16. USAT also responded to the CO by formal letter on November 30, 2016. It contended that the purpose of Mod. 10 was to alleviate USAT’s “cash crunch” caused “primarily” by the running gear. (App. br. at 2 (citing app. supp. R4, tab 24)) USAT stated that, due to its financial condition “and the fact that the REAs have not been resolved, we are unable to commit to a ‘firm delivery schedule’ with immediate deliveries but could propose a longer term schedule.” USAT did not provide any specifics on what this schedule would be, but it again stated that it was working on a request for a contracting officer’s final decision. (App. supp. R4, tab 24 at 2) (emphasis in original))
4 The Running Gear Claims and Litigation
17. On February 24, 2017, USAT submitted a certified claim for $4,022,273 limited to the running gear. The CO denied the claim on July 28, 2017. (App. supp. R4, tab 2 at ¶¶ 13-14); USAT, 2022 WL 2431626 at *1-*2. 2
18. On July 26, 2018, USAT filed suit on that claim in the United States Court of Federal Claims (app. supp. R4, tab 2 at ¶ 15).
19. After a trial, the Court of Federal Claims ruled from the bench in favor of the government. USAT, 2022 WL 2431626 at *2. USAT appealed to the United States Court of Appeals for the Federal Circuit, which affirmed the trial court’s decision. The court of appeals held that USAT failed to prove its contention that the Air Force ordered it to manufacture the running gear. Id. at *2. Rather, it held that it was USAT’s “choice” to manufacture it. Id. The court observed that PDI did not refuse to manufacture the running gear. Rather, PDI only demanded a higher price, which USAT chose not to pay (apparently because USAT believed that it could produce the running gear “as well or better than PDI”). Id. at *2-*4. The court of appeals held that an increase in a subcontractor price was part of the risk that USAT assumed in entering into a firm fixed price contract. Id. at *5.
First Cure Notice
20. On May 25, 2017, while the running gear claims were still pending before the CO, USAT wrote to the government by email stating it “would like nothing better than to resume production as soon as possible to make final delivery of the trailers” but that it would “need[] additional capital to make this a reality.” It stated that it was “making an unusual request.” USAT asked the Air Force to advance it 25% of the value of the pending claims on the two contracts so that the parties could “achieve all of our mutual goals.” (App. supp. R4, tab 29 at 1) There does not appear to be a government response to this email in the record.
21. By email dated July 5, 2018, USAT informed the Air Force that it was “not in a position to produce additional RG [running gear] until REA favorably adjudicated. . .” (R4, tab 121 at 1).

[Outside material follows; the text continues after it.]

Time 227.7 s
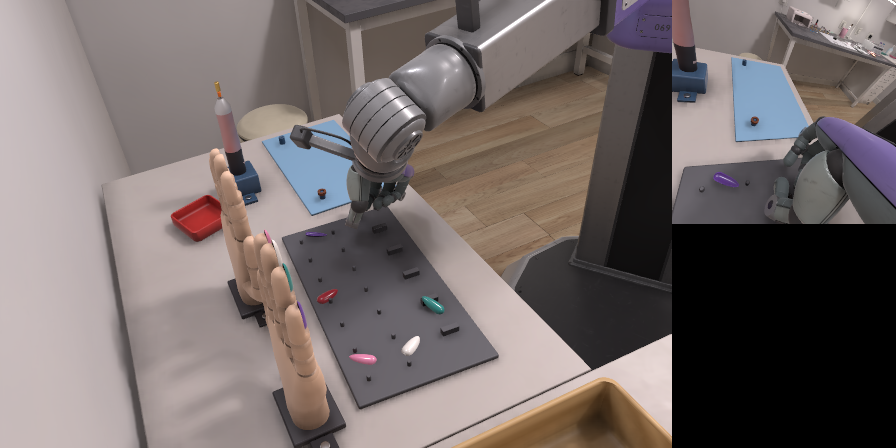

22. On July 18, 2018, the CO wrote to USAT stating that USAT’s “failure to make progress in delivering the remaining units under this contract” was “a condition that is endangering performance of the contract.” The CO stated that unless the condition was cured within 10 days, the government would consider terminating the
2 At the same time, USAT submitted a claim for $1,385,912 for the running gear on the 007 contract that the CO also denied. USAT, 2022 WL 2431626 at *1-*2. 5 contract for default. The CO demanded a written response, including “a detailed manufacturing schedule to prove compliance with the delivery schedule established in the attached modification.” (R4, tab 17)

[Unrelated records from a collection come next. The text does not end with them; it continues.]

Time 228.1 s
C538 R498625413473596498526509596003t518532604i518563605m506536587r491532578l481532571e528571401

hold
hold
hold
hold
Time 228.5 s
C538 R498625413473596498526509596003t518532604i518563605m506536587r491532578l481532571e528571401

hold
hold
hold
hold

23. The attached Modification No. 13 3 (Mod. 13) set a schedule in which USAT would deliver three trailers on August 30, 2018, and then three trailers every month until USAT completed its work with the delivery of four trailers on August 30, 2019 (R4, tab 14 at 2).
24. USAT responded to the CO’s July 18, 2018 letter on August 1, 2018. USAT stated that the delivery schedule in Mod. 13 was “unreasonable” and “unenforceable” (R4, tab 18 at 1). It stated that the REAs on the two contracts “were necessary” because the government had breached the contracts by directing CO to bring the running gear in-house. It stated that the REAs had not been resolved. (Id. at 2) USAT stated that it would have to restart its production line, but that, between May 2015 and December 2016, it had “let go approximately 60 percent of its trained, experienced production employees” (id. at 3). USAT contended that the government had breached the contract by suspending progress payments after June 2015. USAT also contended that the government breached the contract because USAT had expected PDI to produce the running gear but USAT had to take over production of the running gear, which USAT contended was a cardinal change. (Id. at 3-4)
25. The CO responded to USAT on August 10, 2018. The CO stated, among other things, that the REA had been resolved on May 17, 2016, and that, while the government had allowed USAT to submit new documentation in support of the various factors, USAT had never done so. 4 The CO stated that the delivery schedule in Mod. 13 was not unreasonable and was based on the schedule that existed prior to suspension of the schedule in Mod. 10. (R4, tab 19 at 1) (see R4, tab 4 at 2-3 (modification 3 establishing schedule in which USAT would deliver 3 or 4 trailers in most months))
26. USAT did not deliver any trailers on August 30, 2018. The CO then wrote to USAT on September 24, 2018, asking USAT to propose a reasonable schedule. The CO stated that the schedule should be proposed based on the understanding that the government would not make any payment on the existing claims. (R4, tab 20)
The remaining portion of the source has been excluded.